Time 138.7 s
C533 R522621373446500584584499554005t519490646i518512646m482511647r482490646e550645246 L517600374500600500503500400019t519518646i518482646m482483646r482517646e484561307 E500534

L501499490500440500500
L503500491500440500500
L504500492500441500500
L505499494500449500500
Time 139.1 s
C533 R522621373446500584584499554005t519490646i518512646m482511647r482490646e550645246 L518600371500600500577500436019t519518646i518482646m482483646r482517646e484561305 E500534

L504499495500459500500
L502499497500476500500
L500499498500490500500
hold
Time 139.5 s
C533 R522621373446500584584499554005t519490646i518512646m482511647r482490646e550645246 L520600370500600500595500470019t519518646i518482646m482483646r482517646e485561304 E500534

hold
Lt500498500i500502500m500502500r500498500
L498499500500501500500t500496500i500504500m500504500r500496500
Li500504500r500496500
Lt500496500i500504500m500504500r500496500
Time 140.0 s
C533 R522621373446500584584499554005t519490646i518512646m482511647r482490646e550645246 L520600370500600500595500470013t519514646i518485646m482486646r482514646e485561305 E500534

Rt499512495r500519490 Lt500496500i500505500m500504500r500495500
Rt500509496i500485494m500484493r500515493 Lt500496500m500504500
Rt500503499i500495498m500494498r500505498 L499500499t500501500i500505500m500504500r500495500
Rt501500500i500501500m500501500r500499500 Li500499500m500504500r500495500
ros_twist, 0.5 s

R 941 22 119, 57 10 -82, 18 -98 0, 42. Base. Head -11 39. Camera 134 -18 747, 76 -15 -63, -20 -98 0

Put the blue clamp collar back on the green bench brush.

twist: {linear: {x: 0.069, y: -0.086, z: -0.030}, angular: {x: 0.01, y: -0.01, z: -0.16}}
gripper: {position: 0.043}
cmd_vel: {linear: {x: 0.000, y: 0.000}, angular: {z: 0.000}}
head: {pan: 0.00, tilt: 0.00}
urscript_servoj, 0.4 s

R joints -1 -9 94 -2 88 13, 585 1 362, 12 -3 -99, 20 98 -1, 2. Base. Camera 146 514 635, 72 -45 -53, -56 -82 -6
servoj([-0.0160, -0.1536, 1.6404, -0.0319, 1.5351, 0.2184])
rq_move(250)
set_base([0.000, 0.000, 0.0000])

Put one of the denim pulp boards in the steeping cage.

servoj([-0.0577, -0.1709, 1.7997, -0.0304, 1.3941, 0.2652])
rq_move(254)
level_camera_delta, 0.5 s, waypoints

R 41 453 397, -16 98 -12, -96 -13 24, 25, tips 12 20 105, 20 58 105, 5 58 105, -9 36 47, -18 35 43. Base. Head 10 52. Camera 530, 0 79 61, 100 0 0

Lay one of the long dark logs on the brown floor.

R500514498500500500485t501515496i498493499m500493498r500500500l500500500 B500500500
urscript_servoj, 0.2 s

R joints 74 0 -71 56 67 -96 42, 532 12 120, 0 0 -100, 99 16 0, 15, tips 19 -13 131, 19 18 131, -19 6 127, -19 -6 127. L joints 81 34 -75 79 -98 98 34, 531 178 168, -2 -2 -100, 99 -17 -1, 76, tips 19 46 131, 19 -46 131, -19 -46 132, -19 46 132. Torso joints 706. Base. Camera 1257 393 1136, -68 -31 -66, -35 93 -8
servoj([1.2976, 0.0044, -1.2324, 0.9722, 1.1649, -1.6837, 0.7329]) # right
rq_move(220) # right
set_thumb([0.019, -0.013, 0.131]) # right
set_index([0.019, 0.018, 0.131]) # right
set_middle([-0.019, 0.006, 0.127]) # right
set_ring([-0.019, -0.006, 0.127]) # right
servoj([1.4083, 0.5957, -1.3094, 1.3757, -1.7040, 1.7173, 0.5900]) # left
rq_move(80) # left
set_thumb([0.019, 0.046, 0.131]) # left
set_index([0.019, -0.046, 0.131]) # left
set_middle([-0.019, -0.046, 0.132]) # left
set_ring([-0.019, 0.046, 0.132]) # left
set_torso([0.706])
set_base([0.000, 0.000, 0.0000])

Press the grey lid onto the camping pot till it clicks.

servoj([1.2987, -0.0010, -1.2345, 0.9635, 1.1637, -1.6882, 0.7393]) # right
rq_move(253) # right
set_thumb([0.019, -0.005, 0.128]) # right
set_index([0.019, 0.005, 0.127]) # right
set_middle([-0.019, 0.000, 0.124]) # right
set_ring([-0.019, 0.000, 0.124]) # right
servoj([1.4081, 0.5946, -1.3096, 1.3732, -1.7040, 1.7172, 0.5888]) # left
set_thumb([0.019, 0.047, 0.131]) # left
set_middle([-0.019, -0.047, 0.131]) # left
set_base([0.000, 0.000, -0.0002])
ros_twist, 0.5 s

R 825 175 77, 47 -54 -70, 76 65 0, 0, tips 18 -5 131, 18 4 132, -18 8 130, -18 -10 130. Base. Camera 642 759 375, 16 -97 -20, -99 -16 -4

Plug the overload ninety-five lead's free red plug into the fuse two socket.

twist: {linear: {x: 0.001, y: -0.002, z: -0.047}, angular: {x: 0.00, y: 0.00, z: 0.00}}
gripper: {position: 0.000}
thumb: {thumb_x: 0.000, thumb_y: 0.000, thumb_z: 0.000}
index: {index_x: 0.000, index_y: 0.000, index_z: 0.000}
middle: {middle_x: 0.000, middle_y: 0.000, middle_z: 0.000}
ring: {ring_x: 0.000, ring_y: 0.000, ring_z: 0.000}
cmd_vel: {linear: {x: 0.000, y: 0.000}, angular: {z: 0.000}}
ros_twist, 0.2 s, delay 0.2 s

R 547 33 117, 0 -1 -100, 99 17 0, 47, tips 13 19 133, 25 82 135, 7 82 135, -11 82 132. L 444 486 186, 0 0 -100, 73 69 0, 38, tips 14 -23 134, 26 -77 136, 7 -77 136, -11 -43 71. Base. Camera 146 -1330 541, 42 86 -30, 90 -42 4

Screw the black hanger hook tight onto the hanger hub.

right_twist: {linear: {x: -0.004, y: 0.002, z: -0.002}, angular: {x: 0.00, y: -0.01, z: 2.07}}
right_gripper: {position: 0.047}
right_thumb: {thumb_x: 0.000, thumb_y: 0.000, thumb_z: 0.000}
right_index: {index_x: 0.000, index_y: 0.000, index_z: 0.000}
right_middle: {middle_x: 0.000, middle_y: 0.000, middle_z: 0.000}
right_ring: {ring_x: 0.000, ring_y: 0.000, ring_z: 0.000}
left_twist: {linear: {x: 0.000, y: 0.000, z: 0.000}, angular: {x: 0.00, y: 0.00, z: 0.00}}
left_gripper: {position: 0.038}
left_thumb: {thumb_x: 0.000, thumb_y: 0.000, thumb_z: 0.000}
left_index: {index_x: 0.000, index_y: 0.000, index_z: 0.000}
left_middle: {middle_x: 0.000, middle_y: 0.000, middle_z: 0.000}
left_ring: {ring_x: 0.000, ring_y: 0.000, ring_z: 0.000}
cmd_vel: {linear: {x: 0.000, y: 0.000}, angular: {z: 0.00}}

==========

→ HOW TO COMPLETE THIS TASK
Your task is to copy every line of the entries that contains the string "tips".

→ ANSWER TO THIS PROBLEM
R 41 453 397, -16 98 -12, -96 -13 24, 25, tips 12 20 105, 20 58 105, 5 58 105, -9 36 47, -18 35 43. Base. Head 10 52. Camera 530, 0 79 61, 100 0 0
R joints 74 0 -71 56 67 -96 42, 532 12 120, 0 0 -100, 99 16 0, 15, tips 19 -13 131, 19 18 131, -19 6 127, -19 -6 127. L joints 81 34 -75 79 -98 98 34, 531 178 168, -2 -2 -100, 99 -17 -1, 76, tips 19 46 131, 19 -46 131, -19 -46 132, -19 46 132. Torso joints 706. Base. Camera 1257 393 1136, -68 -31 -66, -35 93 -8
R 825 175 77, 47 -54 -70, 76 65 0, 0, tips 18 -5 131, 18 4 132, -18 8 130, -18 -10 130. Base. Camera 642 759 375, 16 -97 -20, -99 -16 -4
R 547 33 117, 0 -1 -100, 99 17 0, 47, tips 13 19 133, 25 82 135, 7 82 135, -11 82 132. L 444 486 186, 0 0 -100, 73 69 0, 38, tips 14 -23 134, 26 -77 136, 7 -77 136, -11 -43 71. Base. Camera 146 -1330 541, 42 86 -30, 90 -42 4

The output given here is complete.